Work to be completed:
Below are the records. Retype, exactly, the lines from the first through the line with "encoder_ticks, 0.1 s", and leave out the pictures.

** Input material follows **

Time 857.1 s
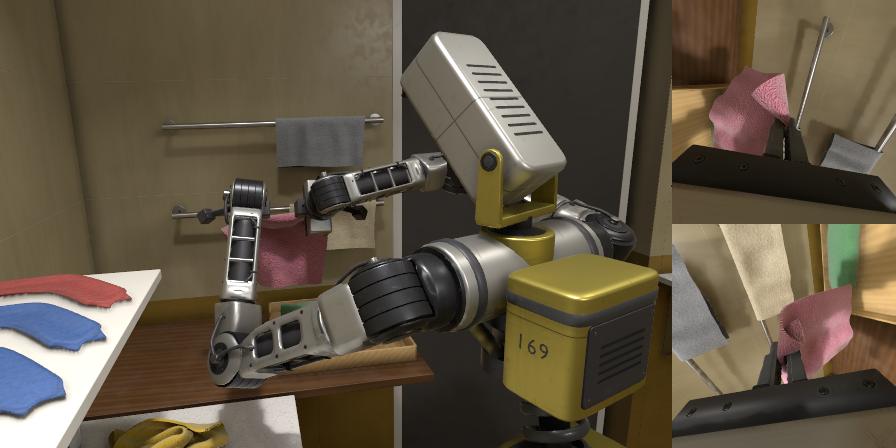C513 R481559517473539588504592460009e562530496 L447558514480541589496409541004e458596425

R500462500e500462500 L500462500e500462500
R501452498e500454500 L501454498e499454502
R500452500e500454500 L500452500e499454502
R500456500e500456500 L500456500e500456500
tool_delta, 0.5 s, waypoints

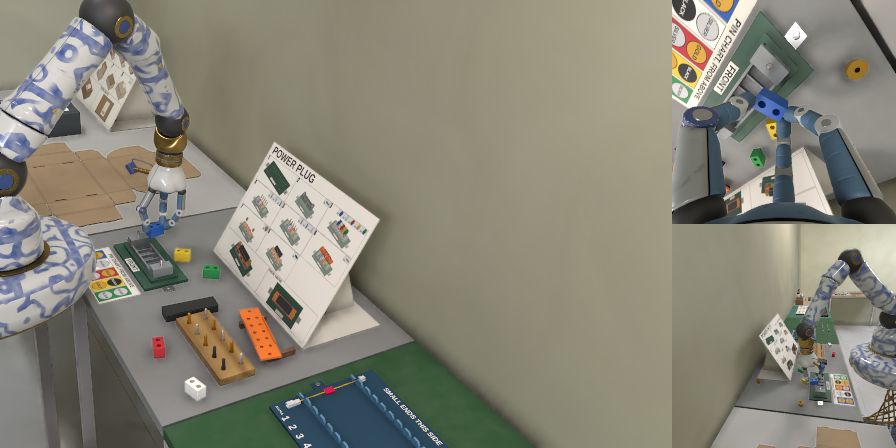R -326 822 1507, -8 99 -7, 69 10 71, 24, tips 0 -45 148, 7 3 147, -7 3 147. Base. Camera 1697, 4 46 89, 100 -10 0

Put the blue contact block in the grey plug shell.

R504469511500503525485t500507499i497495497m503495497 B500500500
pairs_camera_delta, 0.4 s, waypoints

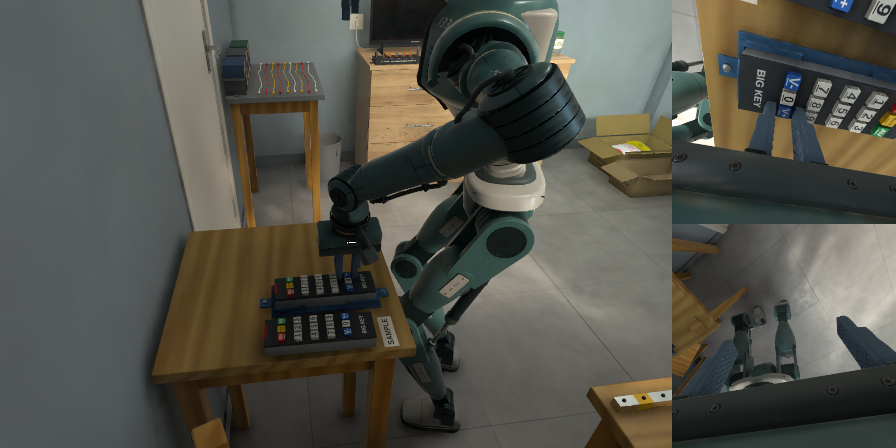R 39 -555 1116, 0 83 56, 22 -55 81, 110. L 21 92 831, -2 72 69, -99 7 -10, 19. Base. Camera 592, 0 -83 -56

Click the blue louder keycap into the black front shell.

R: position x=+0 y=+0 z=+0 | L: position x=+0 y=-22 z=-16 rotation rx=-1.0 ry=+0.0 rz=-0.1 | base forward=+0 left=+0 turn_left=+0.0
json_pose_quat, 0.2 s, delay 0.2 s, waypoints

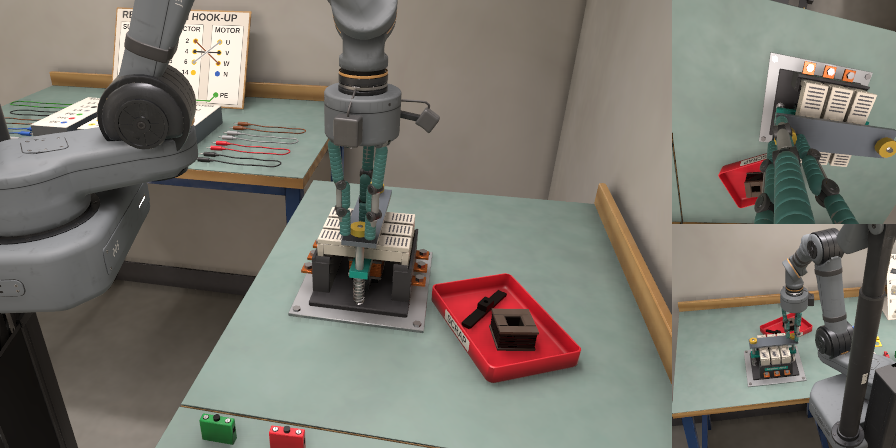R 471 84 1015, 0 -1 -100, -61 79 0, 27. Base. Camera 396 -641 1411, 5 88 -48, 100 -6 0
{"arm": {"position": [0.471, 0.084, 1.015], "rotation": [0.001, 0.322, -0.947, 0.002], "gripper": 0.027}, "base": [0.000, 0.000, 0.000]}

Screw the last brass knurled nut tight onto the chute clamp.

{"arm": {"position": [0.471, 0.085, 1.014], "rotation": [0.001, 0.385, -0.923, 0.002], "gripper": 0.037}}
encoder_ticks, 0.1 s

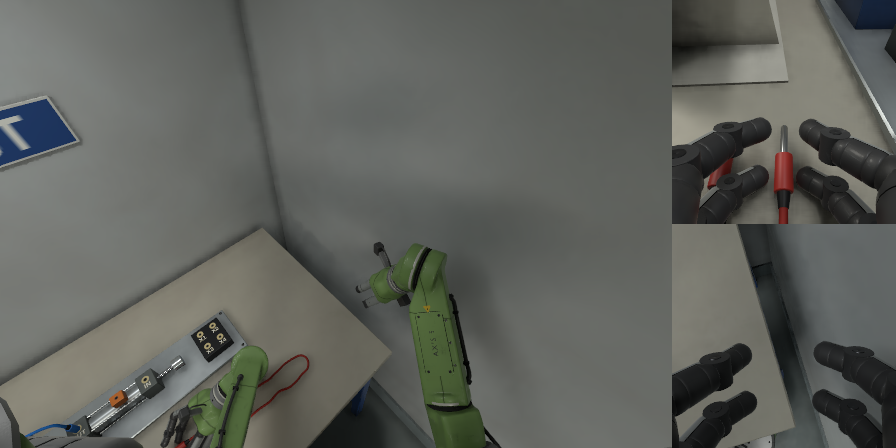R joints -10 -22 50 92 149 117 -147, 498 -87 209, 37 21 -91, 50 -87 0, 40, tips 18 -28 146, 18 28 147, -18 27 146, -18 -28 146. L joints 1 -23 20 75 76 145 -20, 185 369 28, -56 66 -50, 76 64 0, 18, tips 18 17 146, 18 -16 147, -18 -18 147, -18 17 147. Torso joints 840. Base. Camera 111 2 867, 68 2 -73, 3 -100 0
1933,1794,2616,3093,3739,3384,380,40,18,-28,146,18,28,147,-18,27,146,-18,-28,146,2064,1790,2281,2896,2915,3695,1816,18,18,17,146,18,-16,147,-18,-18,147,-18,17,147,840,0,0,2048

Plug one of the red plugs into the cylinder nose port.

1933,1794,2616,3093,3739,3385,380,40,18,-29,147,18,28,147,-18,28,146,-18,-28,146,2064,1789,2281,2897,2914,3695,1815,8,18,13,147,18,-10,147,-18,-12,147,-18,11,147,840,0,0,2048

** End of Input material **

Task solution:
Time 857.1 s
C513 R481559517473539588504592460009e562530496 L447558514480541589496409541004e458596425

R500462500e500462500 L500462500e500462500
R501452498e500454500 L501454498e499454502
R500452500e500454500 L500452500e499454502
R500456500e500456500 L500456500e500456500
tool_delta, 0.5 s, waypoints

R -326 822 1507, -8 99 -7, 69 10 71, 24, tips 0 -45 148, 7 3 147, -7 3 147. Base. Camera 1697, 4 46 89, 100 -10 0

Put the blue contact block in the grey plug shell.

R504469511500503525485t500507499i497495497m503495497 B500500500
pairs_camera_delta, 0.4 s, waypoints

R 39 -555 1116, 0 83 56, 22 -55 81, 110. L 21 92 831, -2 72 69, -99 7 -10, 19. Base. Camera 592, 0 -83 -56

Click the blue louder keycap into the black front shell.

R: position x=+0 y=+0 z=+0 | L: position x=+0 y=-22 z=-16 rotation rx=-1.0 ry=+0.0 rz=-0.1 | base forward=+0 left=+0 turn_left=+0.0
json_pose_quat, 0.2 s, delay 0.2 s, waypoints

R 471 84 1015, 0 -1 -100, -61 79 0, 27. Base. Camera 396 -641 1411, 5 88 -48, 100 -6 0
{"arm": {"position": [0.471, 0.084, 1.015], "rotation": [0.001, 0.322, -0.947, 0.002], "gripper": 0.027}, "base": [0.000, 0.000, 0.000]}

Screw the last brass knurled nut tight onto the chute clamp.

{"arm": {"position": [0.471, 0.085, 1.014], "rotation": [0.001, 0.385, -0.923, 0.002], "gripper": 0.037}}
encoder_ticks, 0.1 s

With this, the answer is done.